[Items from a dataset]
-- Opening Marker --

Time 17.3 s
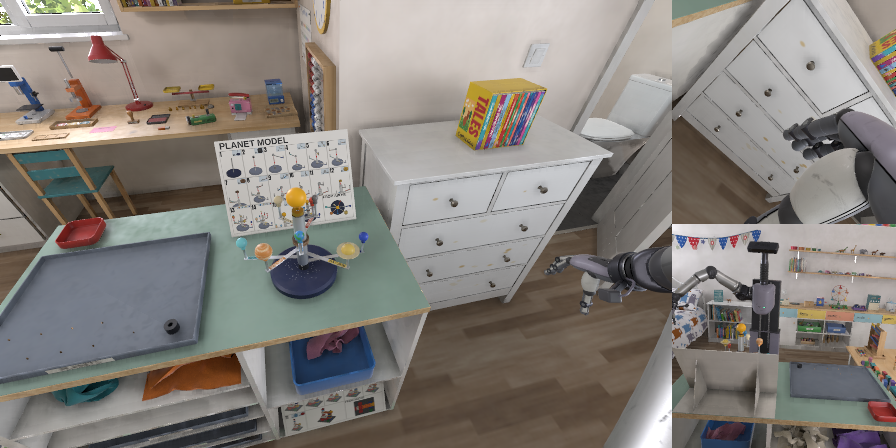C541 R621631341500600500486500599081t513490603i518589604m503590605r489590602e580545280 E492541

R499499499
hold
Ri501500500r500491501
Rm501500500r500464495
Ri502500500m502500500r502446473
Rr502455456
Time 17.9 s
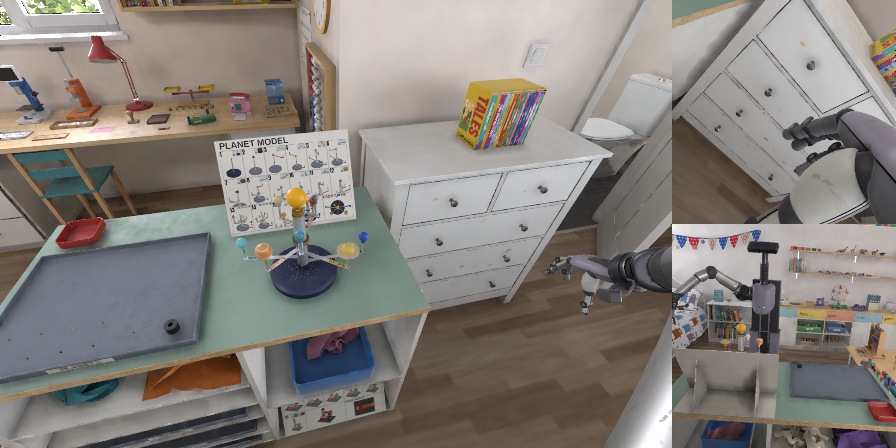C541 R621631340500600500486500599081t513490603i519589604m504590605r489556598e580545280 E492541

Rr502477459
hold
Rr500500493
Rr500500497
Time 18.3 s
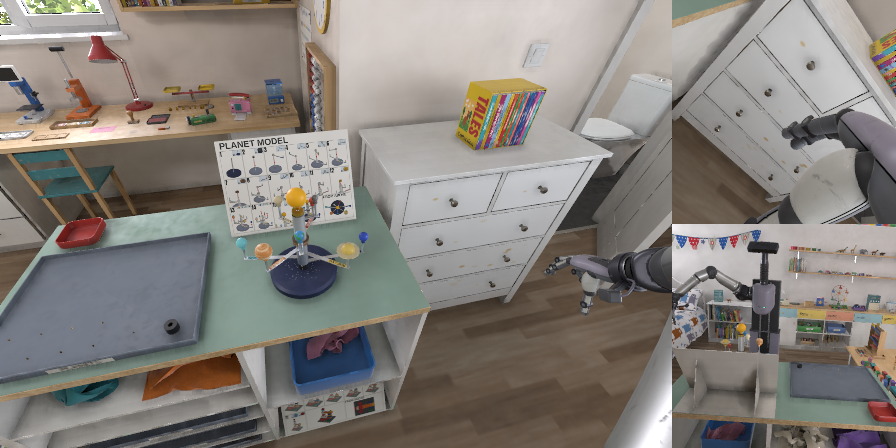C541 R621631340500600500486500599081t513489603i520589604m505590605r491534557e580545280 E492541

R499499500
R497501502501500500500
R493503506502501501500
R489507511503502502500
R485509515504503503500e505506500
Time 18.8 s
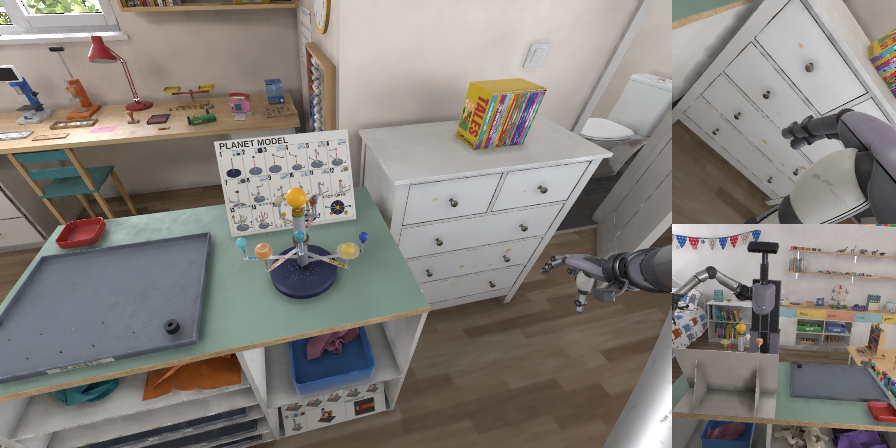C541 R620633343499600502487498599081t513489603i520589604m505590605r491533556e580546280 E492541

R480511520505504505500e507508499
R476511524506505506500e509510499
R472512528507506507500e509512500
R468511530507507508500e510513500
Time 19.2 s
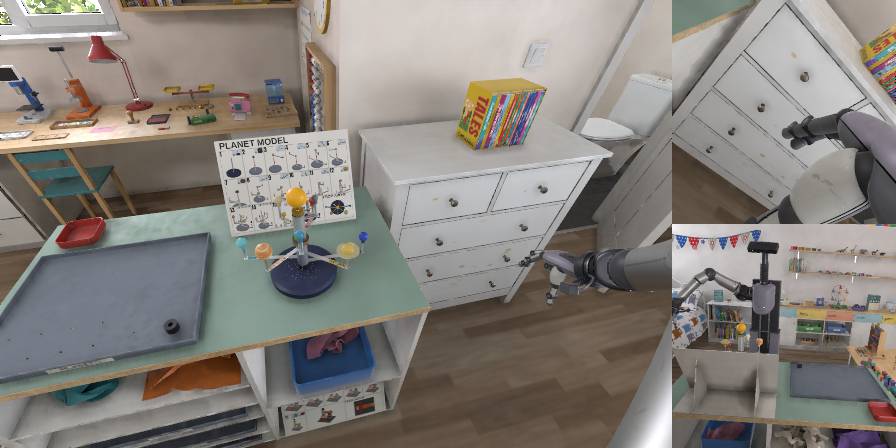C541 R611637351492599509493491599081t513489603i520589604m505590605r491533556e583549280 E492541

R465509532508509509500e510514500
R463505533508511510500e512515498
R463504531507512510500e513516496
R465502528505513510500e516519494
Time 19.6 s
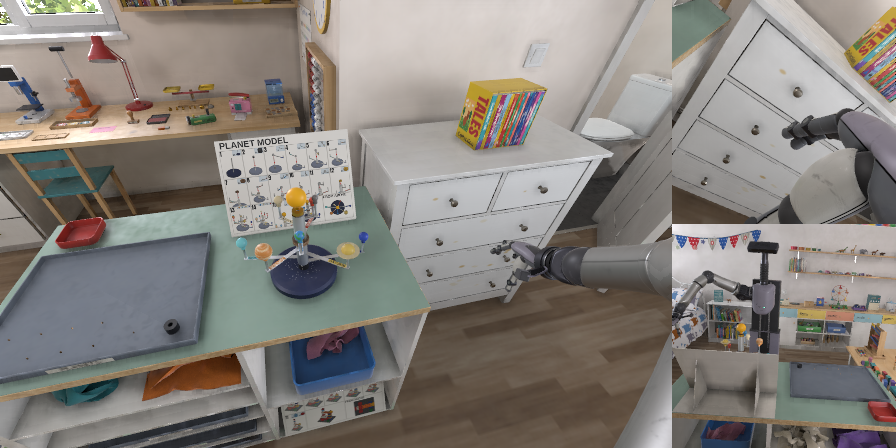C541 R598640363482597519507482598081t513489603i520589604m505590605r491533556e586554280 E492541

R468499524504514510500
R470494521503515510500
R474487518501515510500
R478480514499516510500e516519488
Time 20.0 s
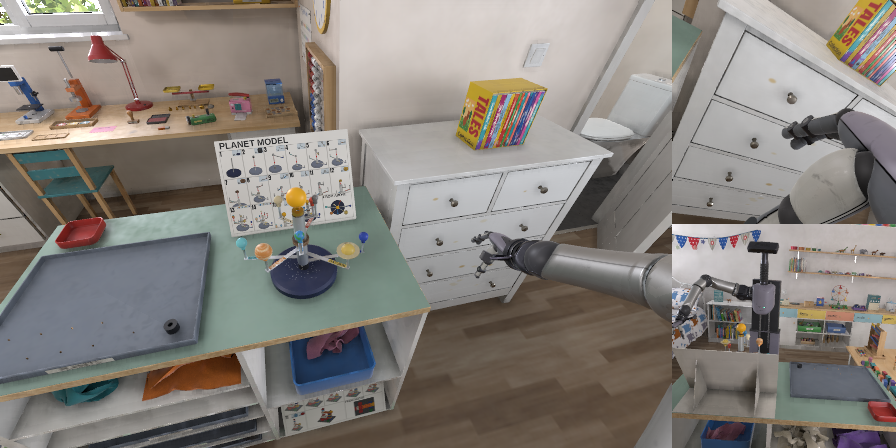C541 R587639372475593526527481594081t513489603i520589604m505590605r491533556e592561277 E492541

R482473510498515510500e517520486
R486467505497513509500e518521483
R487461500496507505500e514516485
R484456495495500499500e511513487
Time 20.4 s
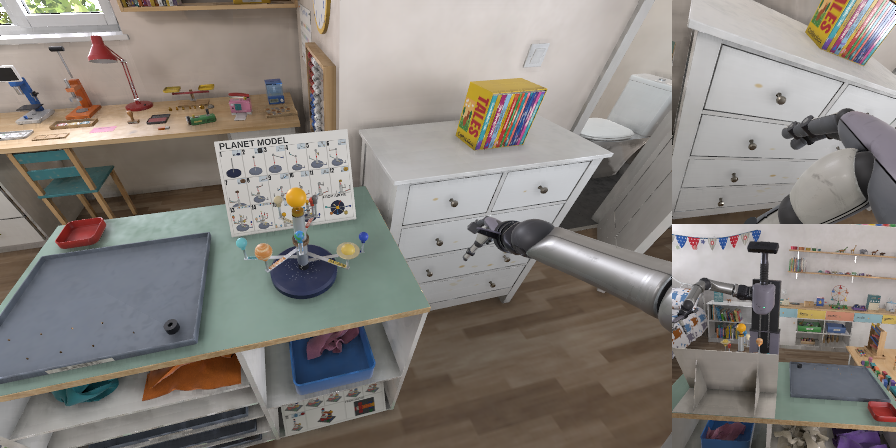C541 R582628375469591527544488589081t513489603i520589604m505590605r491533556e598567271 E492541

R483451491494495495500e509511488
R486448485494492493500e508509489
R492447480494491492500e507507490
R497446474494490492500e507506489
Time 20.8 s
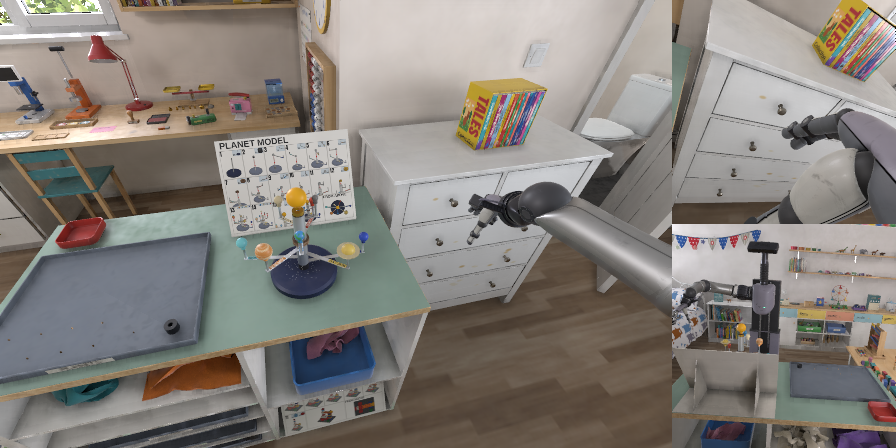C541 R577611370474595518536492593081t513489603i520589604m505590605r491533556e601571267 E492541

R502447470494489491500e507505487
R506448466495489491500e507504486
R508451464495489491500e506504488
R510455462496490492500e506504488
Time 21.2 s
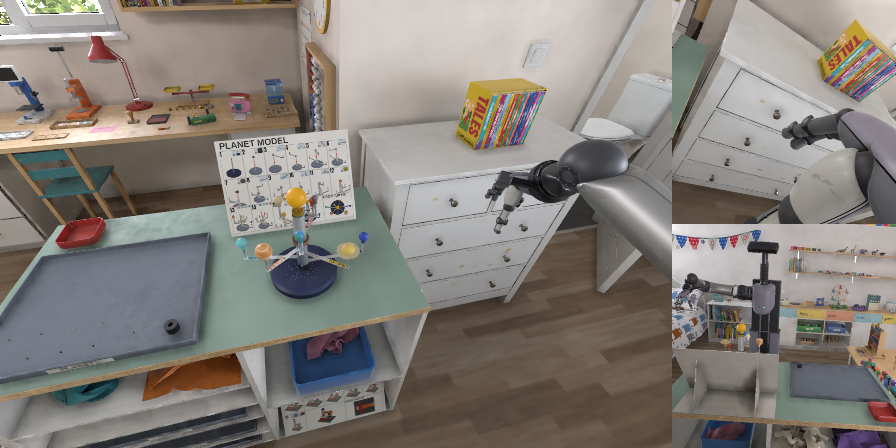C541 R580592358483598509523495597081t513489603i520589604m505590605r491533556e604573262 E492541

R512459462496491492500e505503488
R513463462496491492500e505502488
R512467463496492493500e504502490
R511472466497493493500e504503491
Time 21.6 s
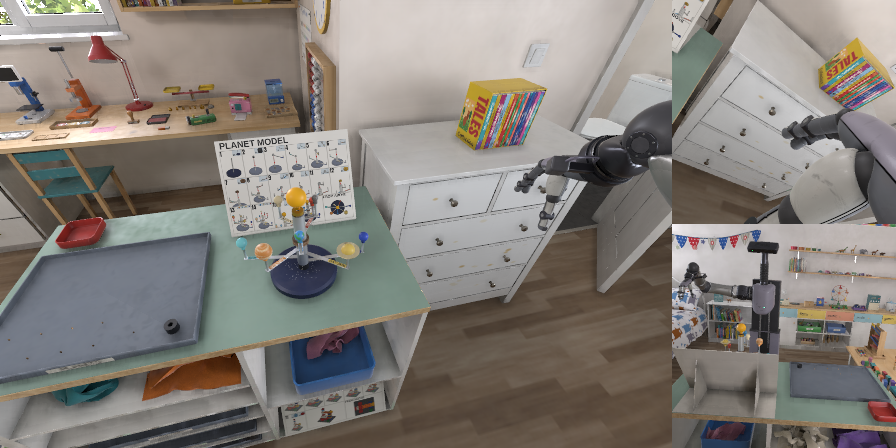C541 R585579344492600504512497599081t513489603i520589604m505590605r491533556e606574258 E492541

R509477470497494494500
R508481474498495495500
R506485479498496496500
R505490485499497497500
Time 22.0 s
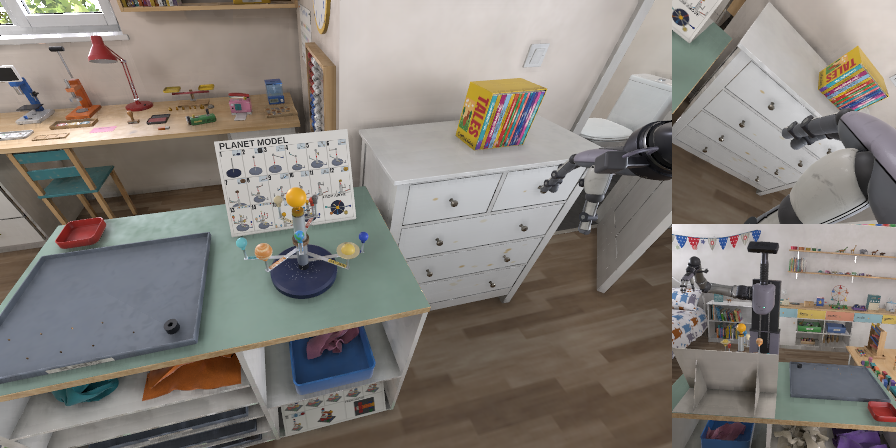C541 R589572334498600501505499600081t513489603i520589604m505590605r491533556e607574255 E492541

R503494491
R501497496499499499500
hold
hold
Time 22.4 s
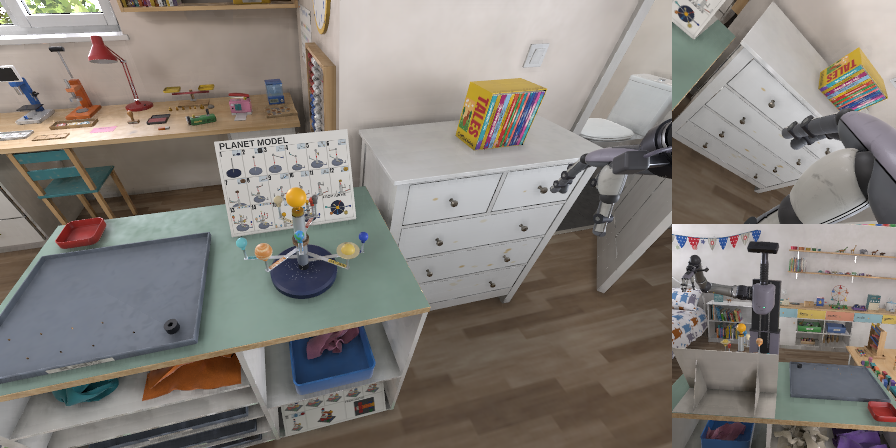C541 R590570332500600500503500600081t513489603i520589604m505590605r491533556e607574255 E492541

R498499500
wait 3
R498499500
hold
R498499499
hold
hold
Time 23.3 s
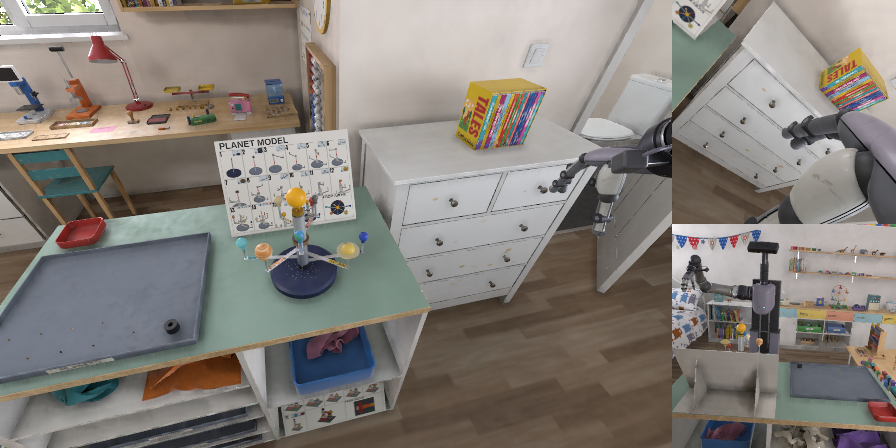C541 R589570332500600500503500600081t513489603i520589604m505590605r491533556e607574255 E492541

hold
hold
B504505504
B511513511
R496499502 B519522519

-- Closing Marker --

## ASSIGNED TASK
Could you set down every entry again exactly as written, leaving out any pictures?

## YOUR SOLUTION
Time 17.3 s
C541 R621631341500600500486500599081t513490603i518589604m503590605r489590602e580545280 E492541

R499499499
hold
Ri501500500r500491501
Rm501500500r500464495
Ri502500500m502500500r502446473
Rr502455456
Time 17.9 s
C541 R621631340500600500486500599081t513490603i519589604m504590605r489556598e580545280 E492541

Rr502477459
hold
Rr500500493
Rr500500497
Time 18.3 s
C541 R621631340500600500486500599081t513489603i520589604m505590605r491534557e580545280 E492541

R499499500
R497501502501500500500
R493503506502501501500
R489507511503502502500
R485509515504503503500e505506500
Time 18.8 s
C541 R620633343499600502487498599081t513489603i520589604m505590605r491533556e580546280 E492541

R480511520505504505500e507508499
R476511524506505506500e509510499
R472512528507506507500e509512500
R468511530507507508500e510513500
Time 19.2 s
C541 R611637351492599509493491599081t513489603i520589604m505590605r491533556e583549280 E492541

R465509532508509509500e510514500
R463505533508511510500e512515498
R463504531507512510500e513516496
R465502528505513510500e516519494
Time 19.6 s
C541 R598640363482597519507482598081t513489603i520589604m505590605r491533556e586554280 E492541

R468499524504514510500
R470494521503515510500
R474487518501515510500
R478480514499516510500e516519488
Time 20.0 s
C541 R587639372475593526527481594081t513489603i520589604m505590605r491533556e592561277 E492541

R482473510498515510500e517520486
R486467505497513509500e518521483
R487461500496507505500e514516485
R484456495495500499500e511513487
Time 20.4 s
C541 R582628375469591527544488589081t513489603i520589604m505590605r491533556e598567271 E492541

R483451491494495495500e509511488
R486448485494492493500e508509489
R492447480494491492500e507507490
R497446474494490492500e507506489
Time 20.8 s
C541 R577611370474595518536492593081t513489603i520589604m505590605r491533556e601571267 E492541

R502447470494489491500e507505487
R506448466495489491500e507504486
R508451464495489491500e506504488
R510455462496490492500e506504488
Time 21.2 s
C541 R580592358483598509523495597081t513489603i520589604m505590605r491533556e604573262 E492541

R512459462496491492500e505503488
R513463462496491492500e505502488
R512467463496492493500e504502490
R511472466497493493500e504503491
Time 21.6 s
C541 R585579344492600504512497599081t513489603i520589604m505590605r491533556e606574258 E492541

R509477470497494494500
R508481474498495495500
R506485479498496496500
R505490485499497497500
Time 22.0 s
C541 R589572334498600501505499600081t513489603i520589604m505590605r491533556e607574255 E492541

R503494491
R501497496499499499500
hold
hold
Time 22.4 s
C541 R590570332500600500503500600081t513489603i520589604m505590605r491533556e607574255 E492541

R498499500
wait 3
R498499500
hold
R498499499
hold
hold
Time 23.3 s
C541 R589570332500600500503500600081t513489603i520589604m505590605r491533556e607574255 E492541

hold
hold
B504505504
B511513511
R496499502 B519522519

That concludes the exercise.